From refusing to require masks at Palestine solidarity protests while an airborne virus continues to rage across the globe, permanently disabling people, to openly vilifying psychiatrised and neurodivergent people.

Over and over, in supposed solidarity with Palestine, we’ve seen people confidently diagnose oppressors with “personality disorders”, especially Narcissistic Personality Disorder. And before NPD became the trendiest label to equate with violence, it was often psychosis, or just a “personality disorder” in general.

But colonisers do not have "personality disorders", and it seems that many of us have no idea how to criticise anything without using ableism. We’re being told that Zionists use manipulation techniques that are right out of “the NPD playbook” by people who seem to have very little understanding of how psychiatric diagnoses come to be created in the first place and how they’ve been historically used to exert social control.

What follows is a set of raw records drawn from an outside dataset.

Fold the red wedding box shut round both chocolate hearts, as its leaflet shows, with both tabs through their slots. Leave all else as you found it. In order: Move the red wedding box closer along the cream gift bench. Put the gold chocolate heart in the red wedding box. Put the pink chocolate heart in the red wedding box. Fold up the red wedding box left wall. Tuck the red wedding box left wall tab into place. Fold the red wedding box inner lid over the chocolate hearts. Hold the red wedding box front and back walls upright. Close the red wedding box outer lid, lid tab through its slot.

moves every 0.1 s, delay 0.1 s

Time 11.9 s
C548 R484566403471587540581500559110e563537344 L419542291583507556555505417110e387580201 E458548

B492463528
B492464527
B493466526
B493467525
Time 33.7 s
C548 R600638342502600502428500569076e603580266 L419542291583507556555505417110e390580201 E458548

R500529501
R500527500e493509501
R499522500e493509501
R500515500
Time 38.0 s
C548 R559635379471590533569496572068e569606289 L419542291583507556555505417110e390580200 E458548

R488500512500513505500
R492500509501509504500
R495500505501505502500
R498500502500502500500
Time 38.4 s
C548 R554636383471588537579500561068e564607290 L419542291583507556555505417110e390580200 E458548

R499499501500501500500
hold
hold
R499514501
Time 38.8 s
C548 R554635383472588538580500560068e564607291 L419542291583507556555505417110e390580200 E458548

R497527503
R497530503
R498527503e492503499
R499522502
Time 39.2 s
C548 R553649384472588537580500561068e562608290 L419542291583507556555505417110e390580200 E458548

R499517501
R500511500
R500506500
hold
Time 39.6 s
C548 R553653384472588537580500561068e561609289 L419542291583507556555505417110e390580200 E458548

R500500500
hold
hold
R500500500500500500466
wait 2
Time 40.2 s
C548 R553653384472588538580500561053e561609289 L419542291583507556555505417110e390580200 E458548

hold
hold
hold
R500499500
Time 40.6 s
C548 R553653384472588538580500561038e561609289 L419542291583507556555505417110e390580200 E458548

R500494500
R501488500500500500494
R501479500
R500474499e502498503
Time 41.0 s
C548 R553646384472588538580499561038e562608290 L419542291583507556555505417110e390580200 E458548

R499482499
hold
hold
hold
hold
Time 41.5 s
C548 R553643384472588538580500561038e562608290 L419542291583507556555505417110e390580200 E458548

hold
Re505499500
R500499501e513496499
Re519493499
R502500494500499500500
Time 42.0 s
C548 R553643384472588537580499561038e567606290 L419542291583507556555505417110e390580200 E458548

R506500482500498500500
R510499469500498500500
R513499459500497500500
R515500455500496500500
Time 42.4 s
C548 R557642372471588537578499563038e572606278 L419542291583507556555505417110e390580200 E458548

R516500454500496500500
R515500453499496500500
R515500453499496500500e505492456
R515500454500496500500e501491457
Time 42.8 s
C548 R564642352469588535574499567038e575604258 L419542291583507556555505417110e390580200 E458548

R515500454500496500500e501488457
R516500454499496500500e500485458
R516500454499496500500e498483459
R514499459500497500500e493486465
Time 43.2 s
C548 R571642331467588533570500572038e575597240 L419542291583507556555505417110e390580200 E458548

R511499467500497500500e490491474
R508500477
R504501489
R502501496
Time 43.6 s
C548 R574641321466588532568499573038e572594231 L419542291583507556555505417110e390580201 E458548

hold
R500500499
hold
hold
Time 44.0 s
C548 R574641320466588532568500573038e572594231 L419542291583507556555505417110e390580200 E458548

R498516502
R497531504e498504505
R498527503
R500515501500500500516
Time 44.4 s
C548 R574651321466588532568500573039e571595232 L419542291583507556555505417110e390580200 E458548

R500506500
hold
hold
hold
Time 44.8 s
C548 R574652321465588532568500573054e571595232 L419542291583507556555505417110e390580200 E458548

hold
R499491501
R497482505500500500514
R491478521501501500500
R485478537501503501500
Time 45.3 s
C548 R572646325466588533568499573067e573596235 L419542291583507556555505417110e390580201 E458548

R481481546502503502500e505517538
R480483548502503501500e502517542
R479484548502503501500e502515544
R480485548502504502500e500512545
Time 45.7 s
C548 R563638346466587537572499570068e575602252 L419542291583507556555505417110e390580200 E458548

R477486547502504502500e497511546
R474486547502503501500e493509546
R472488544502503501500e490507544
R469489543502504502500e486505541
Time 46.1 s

We’re witnessing people weaponise psychiatric diagnoses as insults, having no idea what populations "personality disorder" diagnoses even represent or the many ways that the discrimination towards these diagnoses harms the same populations they’re supposedly trying to liberate.

For one, a very large portion of people diagnosed with personality disorders are abuse survivors, and, as I've written about repeatedly, these diagnoses render survivors much more susceptible to revictimisation-- in part because of how pervasive the beliefs that people labelled with them are abusive.

Imagine you're an abuse survivor diagnosed with Narcissistic Personality Disorder or Borderline Personality Disorder. And, yes, surviving abuse is often the only prerequisite for many people to receive these diagnoses. Imagine how this diagnosis then becomes a weapon in the hands of your abuser to portray you as the abuser and themselves as the victim. A common tactic that abusers use called DARVO becomes much more easily perpetrated when a victim bears a clinical label that both severs their trauma responses from the abuse they experienced and is so heavily associated with being abusive and dangerous.

This insistence that colonisers must have a mental illness stems from beliefs that people labelled mentally ill are innately dangerous, harmful, defective and disposable. But many Indigenous people, trans and GNC people, people of the Global South, etc., are given these labels— populations already deemed disposable. Movements that vilify any psychiatrised population fail to understand that they’re contributing to the discrimination of people from the same oppressed communities whose liberation they’re invested in.

As a person who has spent my life in the Global South, it’s deeply infuriating when anyone who claims to be invested in collective liberation demonises psychiatrised and neurodivergent people, when borders are not only disabling but also ableist. Borders create disability, illness and distress, and simultaneously limit migration on the basis of ability.

And because of the global spread of psychiatric knowledge as objective and universal truth, many people across the Global South have been given these diagnoses, suppressing Indigenous ways of sense-making of their experiences, as these frameworks are meant to help them understand their suffering.

Our biomedical frameworks for mental and emotional distress teach us to locate the source of a person’s struggles entirely within themselves, and yet a lot of what we’re diagnosing as mental illness are actually people’s responses to oppression. There seems to be rising understanding of this with regards to experiences like anxiety and depression, but we haven’t seen a lot of that understanding extend to more heavily-discriminated “disorders”, like “personality disorders”. 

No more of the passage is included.